Hence, i would look for a way to do without the async generator altogether; it looks like it's principally a way to coordinate starting and stopping a bunch of async components,

It is...

and that feels like a concern which should be separate from aggregating their outputs.

... and it probably should be. The only bits of it that are about aggregating outputs just delegate to the preexisting StatusPageGenerator, which corroborates the smell. There's also a mismatch in terms of the addComponent method, since the async generator takes a list of components in the constructor. I expect there's a better way, where there's only a single implementation of a generator, and convenience methods to start and stop a list of async components.

Bit dubious about accessing two separate atomics. Racy.

Agreed. Will fix. Probably with the composite object approach you suggested.

there's no troubling concurrency bottleneck.
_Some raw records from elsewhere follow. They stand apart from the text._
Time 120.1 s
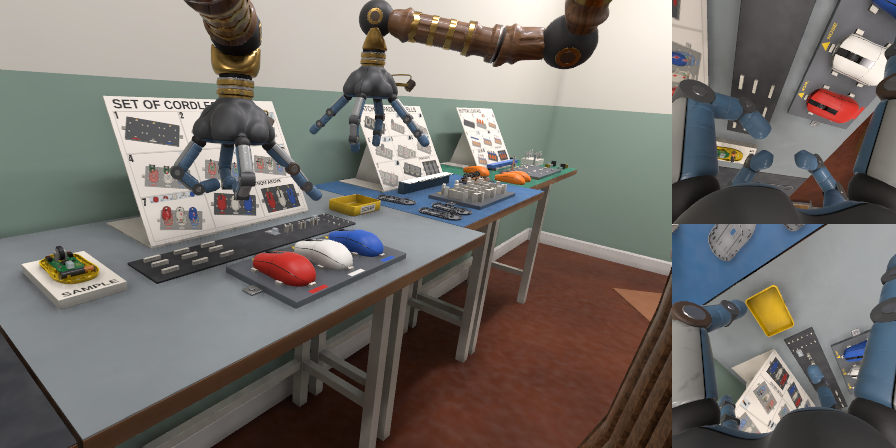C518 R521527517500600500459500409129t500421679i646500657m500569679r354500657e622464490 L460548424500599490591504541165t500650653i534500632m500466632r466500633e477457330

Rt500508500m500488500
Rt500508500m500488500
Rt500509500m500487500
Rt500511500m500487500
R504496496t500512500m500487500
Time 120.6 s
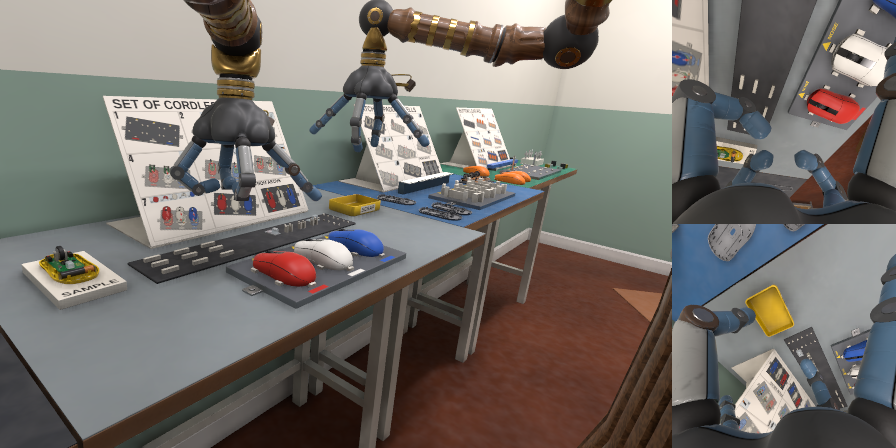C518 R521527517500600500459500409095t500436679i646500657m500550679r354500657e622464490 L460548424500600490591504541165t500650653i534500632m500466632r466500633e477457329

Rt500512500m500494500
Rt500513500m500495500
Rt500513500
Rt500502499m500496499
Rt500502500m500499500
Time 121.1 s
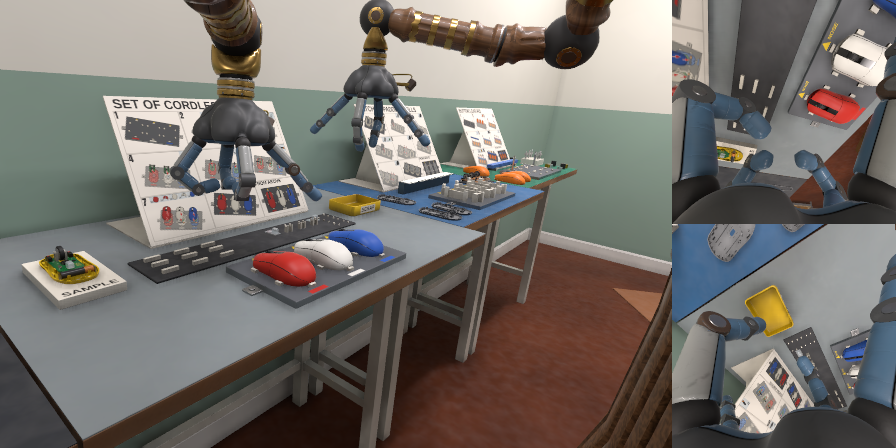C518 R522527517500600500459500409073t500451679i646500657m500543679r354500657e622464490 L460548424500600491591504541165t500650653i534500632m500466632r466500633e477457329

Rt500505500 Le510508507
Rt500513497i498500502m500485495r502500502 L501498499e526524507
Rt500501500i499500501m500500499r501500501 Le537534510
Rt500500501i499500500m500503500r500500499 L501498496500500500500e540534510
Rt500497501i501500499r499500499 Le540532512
Worth bearing in mind that the point of this construct is to protect against slow running component checks, most likely involving network calls. Writes will likely be infrequent, with many more (fast) reads in the meantime. Given that, I wasn't particularly concerned about the performance at the level of volatile writes and reads. Let me know if you think that's negligent.

Also a bit dubious about the proliferation of single-thread scheduled executors.

Could you be more specific about what your concern is? Creating too many under-utilized threads? Unfriendly API?

Something like a CachedThreadPoolExecutor driving the components via a facade which stops any component which is still running from being called again.

AsyncComponent already does this, albeit in a naive way, only rescheduling the check when the last one completes. There's some edge cases to be worked out that I've not thought too deeply about, e.g. non-timing-out checks causing a warning that can't be reset. That would still have to be addressed either way.

Given the concern I mentioned in an earlier comment, to guarantee a misbehaving component does not cause failures in other, unrelated components, I don't immediately see a way to achieve that with # threads < # components. Suggestions welcome.

Anyway, REJECT, one source file has no newline at end of file, unacceptable.

I will LITERALLY never forgive myself.

[Grundlefleck]

Just realised that this pull request (even with pending rework) could satisfy issue #3.

[Grundlefleck]

FYI just had a good chat with @jheister about some changes, which match pretty closely with @tomwhoiscontrary's points, so don't waste too much time thinking about it until you see the result of those changes, which I'm about to start work on.